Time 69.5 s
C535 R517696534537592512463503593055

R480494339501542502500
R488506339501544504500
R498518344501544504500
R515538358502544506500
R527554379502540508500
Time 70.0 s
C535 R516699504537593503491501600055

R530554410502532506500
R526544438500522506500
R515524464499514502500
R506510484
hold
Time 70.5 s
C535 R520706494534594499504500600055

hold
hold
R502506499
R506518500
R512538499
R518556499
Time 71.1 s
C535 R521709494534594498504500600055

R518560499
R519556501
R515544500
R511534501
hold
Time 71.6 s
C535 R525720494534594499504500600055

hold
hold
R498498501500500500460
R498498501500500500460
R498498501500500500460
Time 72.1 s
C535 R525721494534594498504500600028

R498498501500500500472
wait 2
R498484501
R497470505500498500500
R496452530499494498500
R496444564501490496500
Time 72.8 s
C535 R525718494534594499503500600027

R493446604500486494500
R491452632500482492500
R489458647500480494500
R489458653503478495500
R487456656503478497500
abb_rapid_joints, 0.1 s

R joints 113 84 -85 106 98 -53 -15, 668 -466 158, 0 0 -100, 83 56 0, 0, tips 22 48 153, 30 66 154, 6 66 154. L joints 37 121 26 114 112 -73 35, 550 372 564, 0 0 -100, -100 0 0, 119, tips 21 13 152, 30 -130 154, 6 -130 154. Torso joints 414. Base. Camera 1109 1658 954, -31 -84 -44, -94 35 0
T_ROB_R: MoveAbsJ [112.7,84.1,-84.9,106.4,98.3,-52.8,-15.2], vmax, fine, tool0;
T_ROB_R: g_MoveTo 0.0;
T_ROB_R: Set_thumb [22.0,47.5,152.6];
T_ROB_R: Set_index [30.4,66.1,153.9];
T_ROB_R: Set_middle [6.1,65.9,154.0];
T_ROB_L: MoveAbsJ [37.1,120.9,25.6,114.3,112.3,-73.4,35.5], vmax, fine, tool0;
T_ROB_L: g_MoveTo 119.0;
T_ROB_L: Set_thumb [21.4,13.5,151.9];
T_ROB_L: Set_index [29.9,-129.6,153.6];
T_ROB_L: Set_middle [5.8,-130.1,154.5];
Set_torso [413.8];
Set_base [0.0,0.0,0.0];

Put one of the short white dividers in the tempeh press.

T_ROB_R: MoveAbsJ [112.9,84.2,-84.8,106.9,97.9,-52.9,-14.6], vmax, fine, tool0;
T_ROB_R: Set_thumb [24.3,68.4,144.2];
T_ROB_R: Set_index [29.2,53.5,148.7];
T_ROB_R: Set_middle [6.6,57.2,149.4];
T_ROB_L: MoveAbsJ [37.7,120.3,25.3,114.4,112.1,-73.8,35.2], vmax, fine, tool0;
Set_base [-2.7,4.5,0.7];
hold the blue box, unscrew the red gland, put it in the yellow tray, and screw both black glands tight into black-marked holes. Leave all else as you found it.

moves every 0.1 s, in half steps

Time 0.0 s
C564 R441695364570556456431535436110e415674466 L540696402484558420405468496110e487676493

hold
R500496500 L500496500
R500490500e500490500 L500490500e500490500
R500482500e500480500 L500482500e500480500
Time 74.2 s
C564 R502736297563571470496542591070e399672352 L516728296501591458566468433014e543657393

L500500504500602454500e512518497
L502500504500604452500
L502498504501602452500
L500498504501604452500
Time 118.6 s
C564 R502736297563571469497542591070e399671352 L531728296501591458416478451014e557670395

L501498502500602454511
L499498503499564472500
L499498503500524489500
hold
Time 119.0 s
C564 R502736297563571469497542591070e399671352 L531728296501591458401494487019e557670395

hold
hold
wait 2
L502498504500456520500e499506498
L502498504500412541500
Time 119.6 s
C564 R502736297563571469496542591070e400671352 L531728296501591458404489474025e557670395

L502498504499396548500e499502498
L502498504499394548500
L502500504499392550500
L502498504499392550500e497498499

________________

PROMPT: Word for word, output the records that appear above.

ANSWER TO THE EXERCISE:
Time 69.5 s
C535 R517696534537592512463503593055

R480494339501542502500
R488506339501544504500
R498518344501544504500
R515538358502544506500
R527554379502540508500
Time 70.0 s
C535 R516699504537593503491501600055

R530554410502532506500
R526544438500522506500
R515524464499514502500
R506510484
hold
Time 70.5 s
C535 R520706494534594499504500600055

hold
hold
R502506499
R506518500
R512538499
R518556499
Time 71.1 s
C535 R521709494534594498504500600055

R518560499
R519556501
R515544500
R511534501
hold
Time 71.6 s
C535 R525720494534594499504500600055

hold
hold
R498498501500500500460
R498498501500500500460
R498498501500500500460
Time 72.1 s
C535 R525721494534594498504500600028

R498498501500500500472
wait 2
R498484501
R497470505500498500500
R496452530499494498500
R496444564501490496500
Time 72.8 s
C535 R525718494534594499503500600027

R493446604500486494500
R491452632500482492500
R489458647500480494500
R489458653503478495500
R487456656503478497500
abb_rapid_joints, 0.1 s

R joints 113 84 -85 106 98 -53 -15, 668 -466 158, 0 0 -100, 83 56 0, 0, tips 22 48 153, 30 66 154, 6 66 154. L joints 37 121 26 114 112 -73 35, 550 372 564, 0 0 -100, -100 0 0, 119, tips 21 13 152, 30 -130 154, 6 -130 154. Torso joints 414. Base. Camera 1109 1658 954, -31 -84 -44, -94 35 0
T_ROB_R: MoveAbsJ [112.7,84.1,-84.9,106.4,98.3,-52.8,-15.2], vmax, fine, tool0;
T_ROB_R: g_MoveTo 0.0;
T_ROB_R: Set_thumb [22.0,47.5,152.6];
T_ROB_R: Set_index [30.4,66.1,153.9];
T_ROB_R: Set_middle [6.1,65.9,154.0];
T_ROB_L: MoveAbsJ [37.1,120.9,25.6,114.3,112.3,-73.4,35.5], vmax, fine, tool0;
T_ROB_L: g_MoveTo 119.0;
T_ROB_L: Set_thumb [21.4,13.5,151.9];
T_ROB_L: Set_index [29.9,-129.6,153.6];
T_ROB_L: Set_middle [5.8,-130.1,154.5];
Set_torso [413.8];
Set_base [0.0,0.0,0.0];

Put one of the short white dividers in the tempeh press.

T_ROB_R: MoveAbsJ [112.9,84.2,-84.8,106.9,97.9,-52.9,-14.6], vmax, fine, tool0;
T_ROB_R: Set_thumb [24.3,68.4,144.2];
T_ROB_R: Set_index [29.2,53.5,148.7];
T_ROB_R: Set_middle [6.6,57.2,149.4];
T_ROB_L: MoveAbsJ [37.7,120.3,25.3,114.4,112.1,-73.8,35.2], vmax, fine, tool0;
Set_base [-2.7,4.5,0.7];
hold the blue box, unscrew the red gland, put it in the yellow tray, and screw both black glands tight into black-marked holes. Leave all else as you found it.

moves every 0.1 s, in half steps

Time 0.0 s
C564 R441695364570556456431535436110e415674466 L540696402484558420405468496110e487676493

hold
R500496500 L500496500
R500490500e500490500 L500490500e500490500
R500482500e500480500 L500482500e500480500
Time 74.2 s
C564 R502736297563571470496542591070e399672352 L516728296501591458566468433014e543657393

L500500504500602454500e512518497
L502500504500604452500
L502498504501602452500
L500498504501604452500
Time 118.6 s
C564 R502736297563571469497542591070e399671352 L531728296501591458416478451014e557670395

L501498502500602454511
L499498503499564472500
L499498503500524489500
hold
Time 119.0 s
C564 R502736297563571469497542591070e399671352 L531728296501591458401494487019e557670395

hold
hold
wait 2
L502498504500456520500e499506498
L502498504500412541500
Time 119.6 s
C564 R502736297563571469496542591070e400671352 L531728296501591458404489474025e557670395

L502498504499396548500e499502498
L502498504499394548500
L502500504499392550500
L502498504499392550500e497498499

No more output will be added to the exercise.